Beragam suku bangsa, bahasa, budaya, agama, dan adat istiadat adalah sesuatu yang niscaya. Tidak ada seorang pun yang boleh merasa dirinya lebih hebat daripada yang lain.
            Di samping itu, pelajaran olahraga dan tugas-tugas kelompok bisa melatih para peserta didik untuk memahami orang lain yang berbeda. Pelajaran kesenian perlu diintensifkan, karena kesenian cenderung memiliki kekuatan untuk memperhalus etika dan perilaku. Demikian juga perlu digalakkan mata pelajaran budi pekerti untuk mengasah moral para pelajar. Satu hal lagi yang tak kurang pentingnya, mata pelajaran tentang HAM juga perlu dicantumkan di dalam kurikulum yang baru. Setiap warga negara Indonesia memiliki hak dan kewajiban yang sama di depan hukum.
            Solusi ketiga adalah pemuda perlu membentengi diri dengan iman yang kuat, sesuai dengan agama dan kepercayaan masing-masing. Di sini, peranan guru agama sangat penting. Guru agama harus mampu memberikan contoh nyata bentuk cinta kasih, kebaikan, dan kedamaian dalam kehidupan nyata sehari-hari. Bukankah setiap agama itu pada hakikatnya mengajarkan cinta kasih, kebaikan, dan kedamaian?
Adalah mustahil bagi kita untuk meniadakan sama sekali pengaruh buruk globalisasi dan kemajuan teknologi. Para pemuda perlu menanamkan rasa takut akan Tuhan dalam hati mereka.

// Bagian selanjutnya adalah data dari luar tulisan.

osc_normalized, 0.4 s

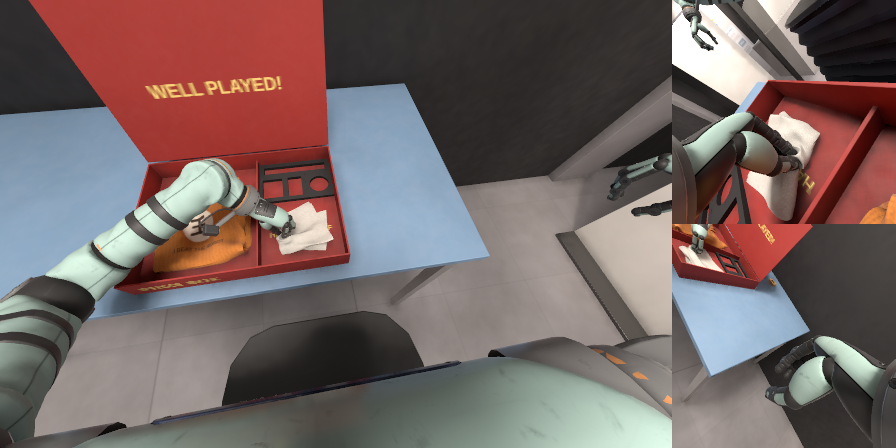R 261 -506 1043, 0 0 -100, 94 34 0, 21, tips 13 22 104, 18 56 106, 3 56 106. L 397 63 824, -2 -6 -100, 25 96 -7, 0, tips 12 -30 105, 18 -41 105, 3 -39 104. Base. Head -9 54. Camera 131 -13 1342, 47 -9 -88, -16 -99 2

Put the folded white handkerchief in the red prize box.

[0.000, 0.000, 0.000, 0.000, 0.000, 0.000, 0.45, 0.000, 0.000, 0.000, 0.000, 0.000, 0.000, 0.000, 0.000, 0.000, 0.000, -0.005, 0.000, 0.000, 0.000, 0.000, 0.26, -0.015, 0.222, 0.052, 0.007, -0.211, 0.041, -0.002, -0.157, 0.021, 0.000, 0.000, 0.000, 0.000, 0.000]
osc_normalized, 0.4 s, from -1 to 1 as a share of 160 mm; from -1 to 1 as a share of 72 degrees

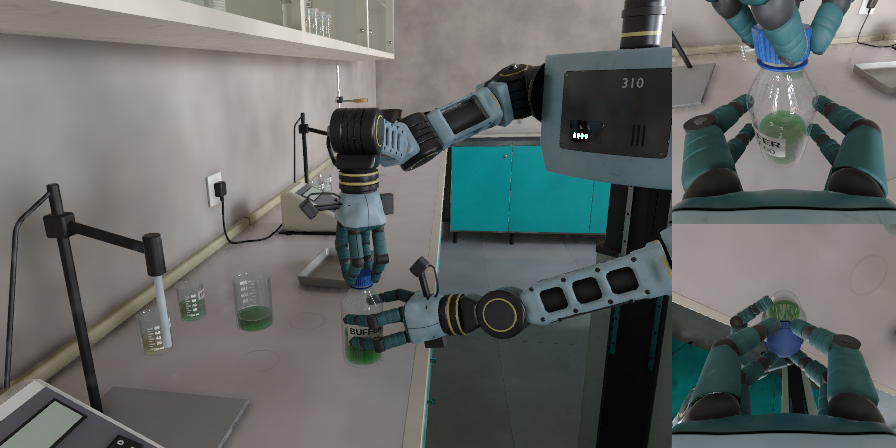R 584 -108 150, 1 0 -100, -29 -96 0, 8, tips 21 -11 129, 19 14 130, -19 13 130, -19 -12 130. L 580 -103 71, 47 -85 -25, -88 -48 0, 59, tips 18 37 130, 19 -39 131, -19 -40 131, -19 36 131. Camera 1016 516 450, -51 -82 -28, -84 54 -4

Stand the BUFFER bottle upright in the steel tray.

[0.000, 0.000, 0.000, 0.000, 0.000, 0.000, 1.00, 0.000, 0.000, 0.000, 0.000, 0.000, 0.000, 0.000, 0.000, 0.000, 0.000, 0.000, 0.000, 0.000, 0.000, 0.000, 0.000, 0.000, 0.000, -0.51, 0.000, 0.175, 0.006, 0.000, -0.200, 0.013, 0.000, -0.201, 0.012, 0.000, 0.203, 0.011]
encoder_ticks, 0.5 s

Hal ini akan menghindarkan mereka dari pengaruh negatif globalisasi, kemajuan teknologi, dan salah pergaulan.

Kesimpulan
            Dari apa yang telah penulis paparkan di atas, maka solusi terhadap krisis moral para pemuda itu memerlukan peran serta dari berbagai pihak. Kita tak bisa bertindak sendiri-sendiri, karena masalahnya begitu kompleks. Diperlukan kerja sama yang baik di antara para pemuda, orang tua, guru, rohaniwan, tokoh-tokoh panutan, dan masyarakat luas.
            Menurut hemat penulis, guru dan orang tua siswa merupakan sosok yang berdiri di garda depan dalam mencegah dan menanggulangi masalah krisis moral para pemuda. Dan pencegahan selalu lebih baik ketimbang penanggulangan.
            Salah satu solusi pencegahan yang efektif adalah lewat menciptakan proses belajar mengajar dengan lingkugan guru dan siswa yang heterogen, sehinga para guru dan siswa dapat mengenal perbedaan sejak dini, dan tidak membenci orang lain yang berbeda. Kurikulum yang sekarang ini memang sudah selayaknya diganti dengan kandungan yang lebih relevan dengan situasi dan kondisi di zaman milenial ini.
            Semoga penggantian kurikulum bukan sekadar menjadi wacana dari tahun ke tahun tanpa realitas. Keterlambatan hanya akan merugikan kita sendiri sebagai bangsa yang besar. Dan kita perlu mengingat bahwa para pemuda inilah yang kelak akan menjadi generasi penerus bangsa.
            Sudah siapkah para pemuda untuk menjadi generasi yang bermoral baik dan memiliki intelektualitas tinggi?